Ceci est bien connu de l’enfant qui pousse un petit cri quand son père l’apostrophe en lui faisant peur, puis en rit. 

La psychanalyse le sait et donne un espace pour la voix. Vocifération et jaculation sont des modes d’interprétation qui respectent l’au-delà du sens que la jouissance et la voix partagent. C’est la voix qui fait retour dans la jaculation en tant que nouvel usage du signifiant[9]. La vocifération ajoute quelque chose à la parole.  Elle ajoute la valeur, la dimension et le poids de la voix[10].

 

Translated by Eva Sophie Reinhofer

Reviewed by Frank Rollier


Références

[1] Lacan, J., Le Sinthome. Séminaire XXIII. 18.11.1975. Paris: Seuil, 2005, p. 17.

[2] Lacan, J., L’Angoisse. Séminaire X. 22.5.1963Paris: Seuil, 2004, p. 291.

[3] Lacan, J.,, Livre IV: La relation d’objet et les structures freudiennes. Paris:  Seuil, p. 175.

[4] Miller, J.-A., “Jacques Lacan and the Voice”. In: Veronique Voruz; Bogdan Wolf, The Later Lacan. An Introduction. Albany, NY, 2007.

[5] Dolar, Mladen, A Voice and Nothing More. Cambridge, MA: MIT Press, 2006.

[6] Lacan, J., L’Angoisse. Séminaire X. 5.6.1963. Paris: Seuil, 2004, p. 318.

[7] Miller, J.-A., “Jacques Lacan and the Voice”. In: Veronique Voruz; Bogdan Wolf, The Later Lacan. An Introduction. Albany, NY, 2007, p. 144-145.

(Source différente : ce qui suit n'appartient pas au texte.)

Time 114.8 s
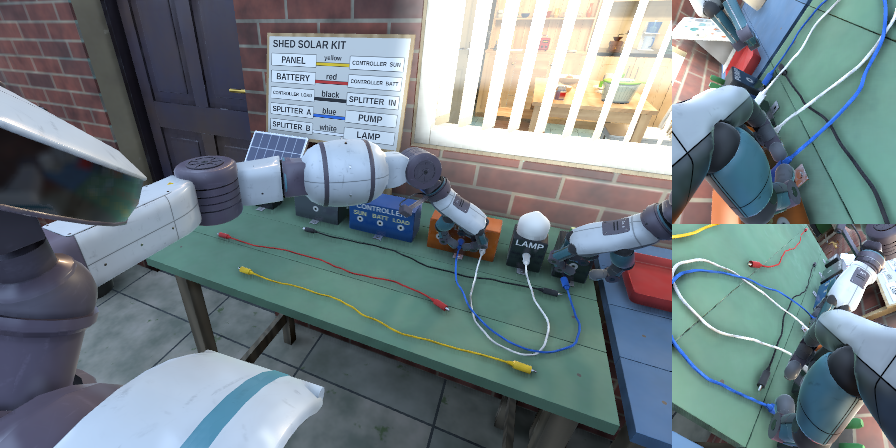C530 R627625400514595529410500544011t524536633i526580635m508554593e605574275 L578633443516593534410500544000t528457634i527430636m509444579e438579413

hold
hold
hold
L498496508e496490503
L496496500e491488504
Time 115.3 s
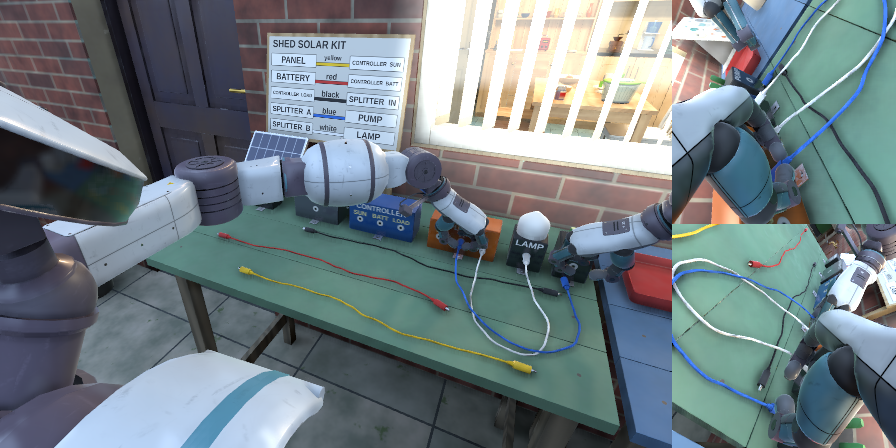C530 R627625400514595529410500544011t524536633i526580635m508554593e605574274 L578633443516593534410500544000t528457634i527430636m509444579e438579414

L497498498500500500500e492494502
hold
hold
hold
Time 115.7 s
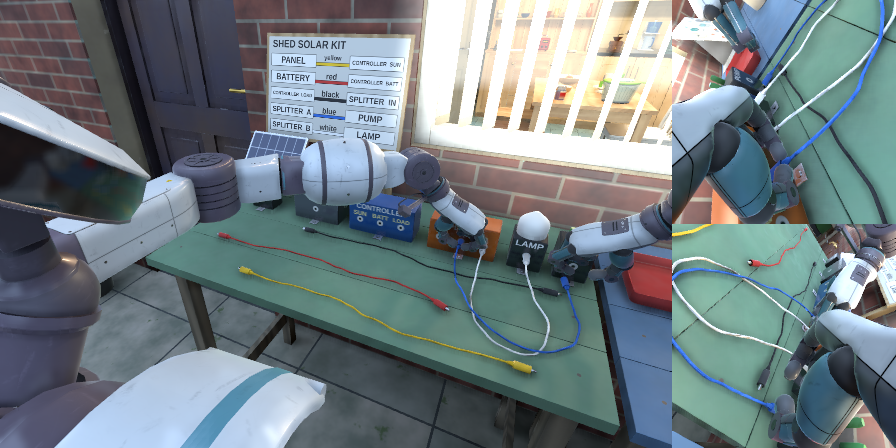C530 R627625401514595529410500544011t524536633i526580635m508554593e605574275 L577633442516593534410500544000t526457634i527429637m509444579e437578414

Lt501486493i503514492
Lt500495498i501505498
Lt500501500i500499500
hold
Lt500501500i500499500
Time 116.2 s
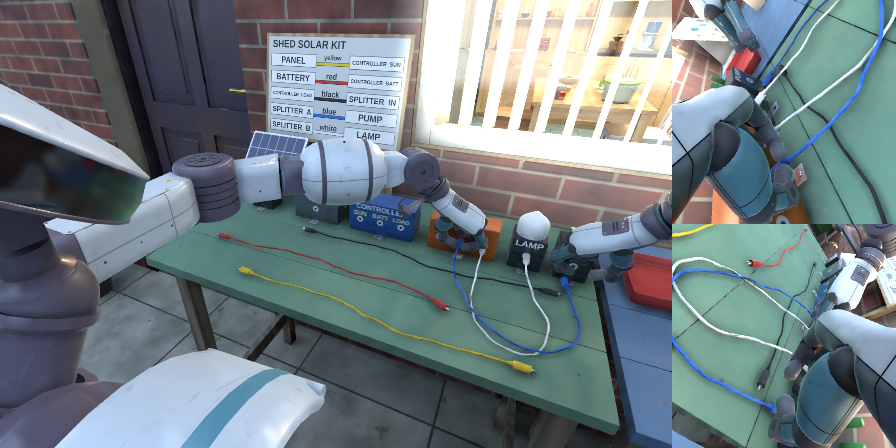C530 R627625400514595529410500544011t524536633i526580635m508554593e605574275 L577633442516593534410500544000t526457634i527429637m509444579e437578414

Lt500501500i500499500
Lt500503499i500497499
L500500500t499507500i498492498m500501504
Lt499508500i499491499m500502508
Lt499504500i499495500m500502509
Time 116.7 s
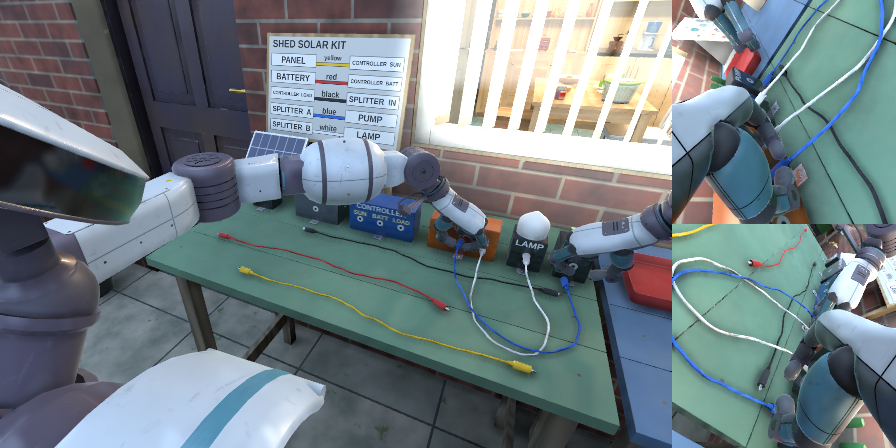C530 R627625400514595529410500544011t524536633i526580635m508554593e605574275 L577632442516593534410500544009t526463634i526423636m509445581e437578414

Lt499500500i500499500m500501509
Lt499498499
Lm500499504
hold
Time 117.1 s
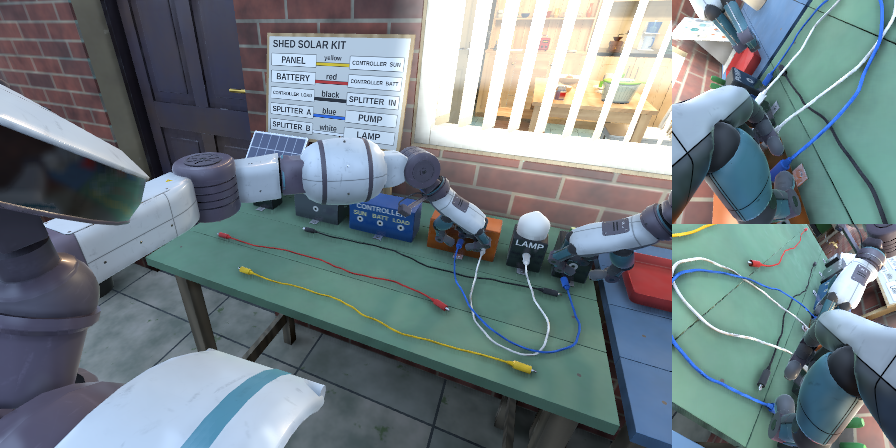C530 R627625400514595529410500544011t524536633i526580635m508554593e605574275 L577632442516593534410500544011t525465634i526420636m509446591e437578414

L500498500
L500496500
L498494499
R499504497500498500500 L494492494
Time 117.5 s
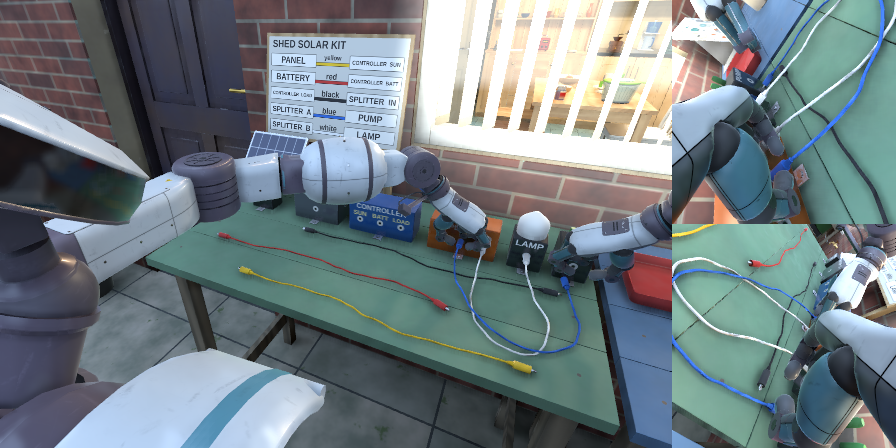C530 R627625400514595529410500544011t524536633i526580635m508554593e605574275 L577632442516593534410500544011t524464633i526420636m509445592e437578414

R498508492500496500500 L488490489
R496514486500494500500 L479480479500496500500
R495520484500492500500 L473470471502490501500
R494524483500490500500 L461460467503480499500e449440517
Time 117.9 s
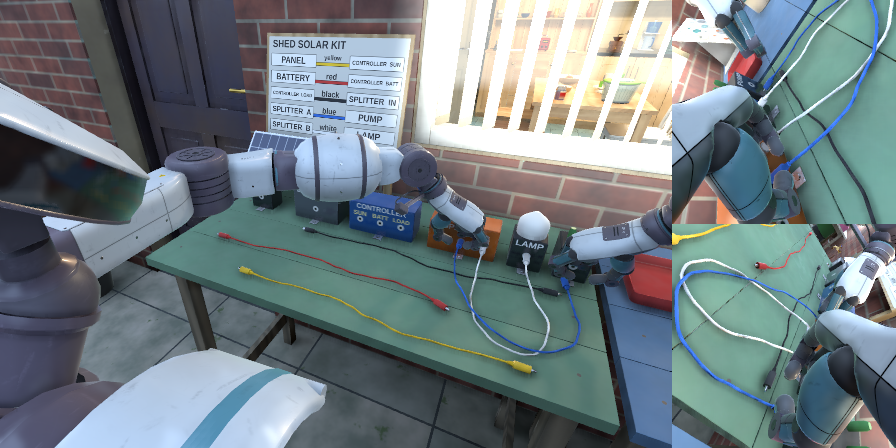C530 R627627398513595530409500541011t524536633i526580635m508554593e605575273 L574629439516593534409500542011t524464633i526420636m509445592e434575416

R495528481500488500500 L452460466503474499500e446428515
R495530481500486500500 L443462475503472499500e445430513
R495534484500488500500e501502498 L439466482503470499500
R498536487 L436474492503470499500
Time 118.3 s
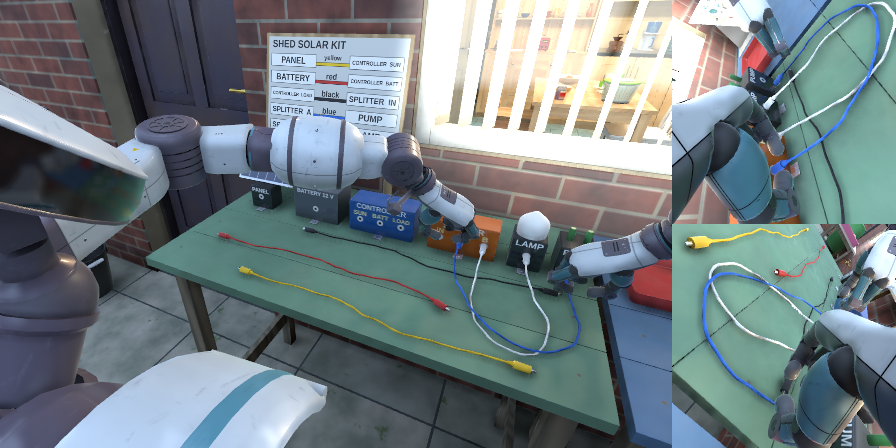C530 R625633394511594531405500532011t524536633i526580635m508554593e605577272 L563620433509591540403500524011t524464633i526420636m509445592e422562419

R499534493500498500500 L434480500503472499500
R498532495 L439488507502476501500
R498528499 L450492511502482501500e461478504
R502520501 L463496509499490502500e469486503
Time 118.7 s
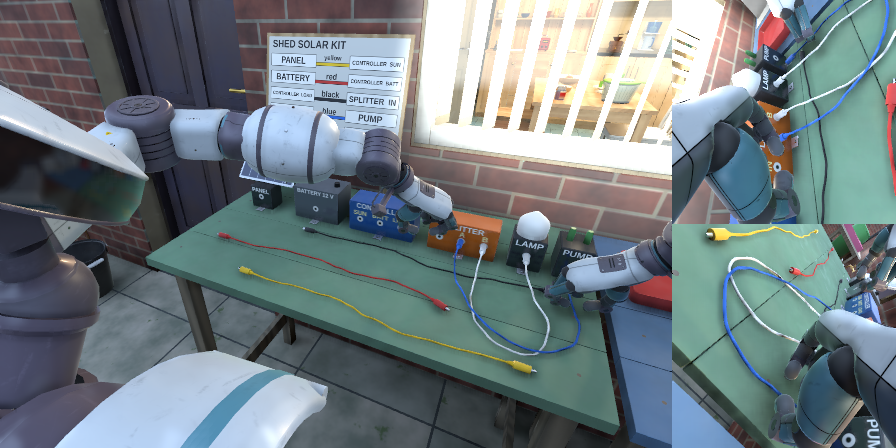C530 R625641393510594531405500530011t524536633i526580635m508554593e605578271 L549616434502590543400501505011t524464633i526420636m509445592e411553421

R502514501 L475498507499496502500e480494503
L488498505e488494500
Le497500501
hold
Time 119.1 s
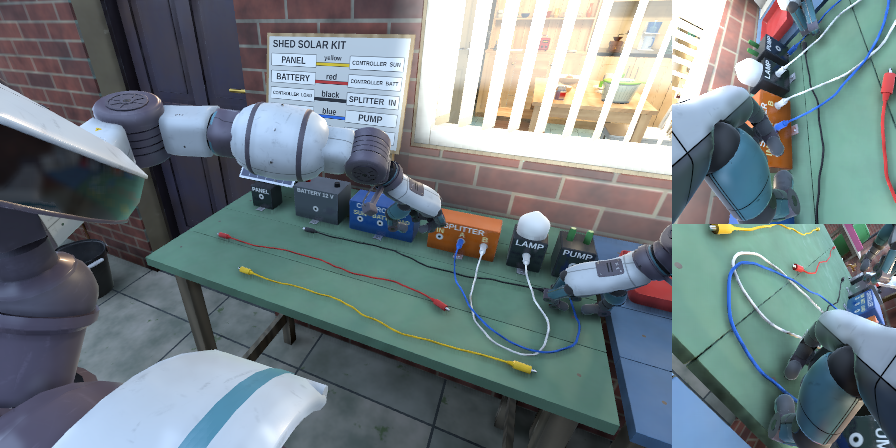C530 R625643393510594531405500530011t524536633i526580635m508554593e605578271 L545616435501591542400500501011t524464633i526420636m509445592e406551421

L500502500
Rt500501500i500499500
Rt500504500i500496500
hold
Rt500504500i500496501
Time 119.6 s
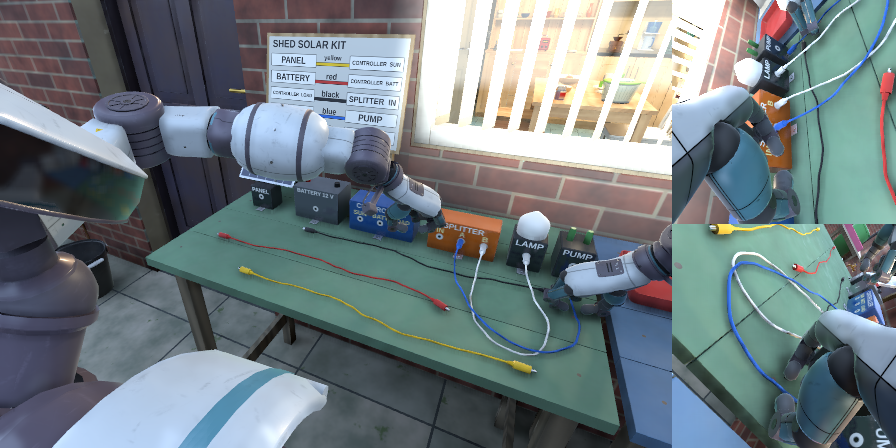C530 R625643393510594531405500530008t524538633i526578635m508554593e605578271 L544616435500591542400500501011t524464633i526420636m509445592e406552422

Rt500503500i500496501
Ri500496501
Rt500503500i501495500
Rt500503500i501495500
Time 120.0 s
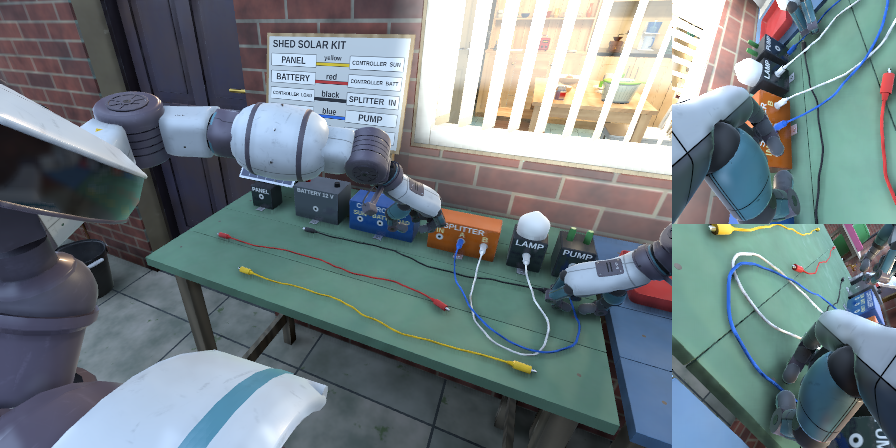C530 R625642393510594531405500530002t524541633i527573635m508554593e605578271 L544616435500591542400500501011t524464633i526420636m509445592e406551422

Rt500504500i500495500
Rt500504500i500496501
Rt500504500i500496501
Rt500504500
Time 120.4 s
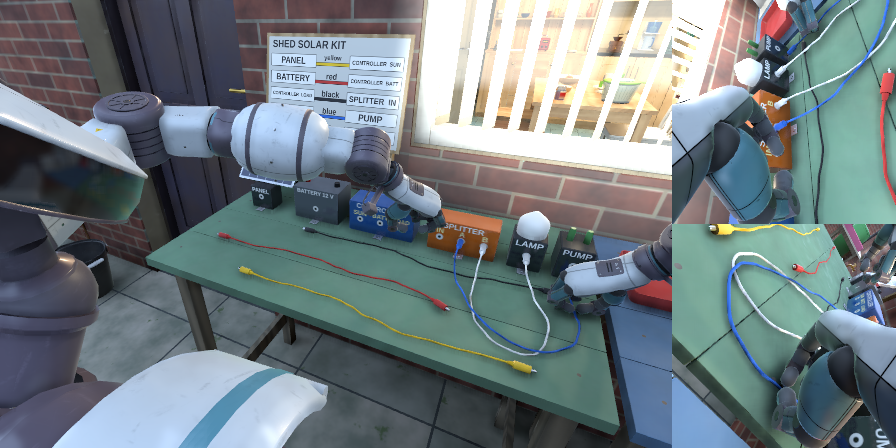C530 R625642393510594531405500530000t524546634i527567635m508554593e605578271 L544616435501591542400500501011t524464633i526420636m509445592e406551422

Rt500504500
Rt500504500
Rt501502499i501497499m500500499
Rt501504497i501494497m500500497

[8] Dupont, Laurent, “Formation of the Analyst, the End of Analysis”. Psychoanalytic Notebooks, Issue 36. 

[9] Laurent, Éric, “Interprétation: de la vérité à l’évènement.” Argument pour le 2020 Congrès du NLS.

[10] Miller, Jacques-Alain, “Lacanian Biology and the Event of the Body”, Lacanian Ink, Issue 18.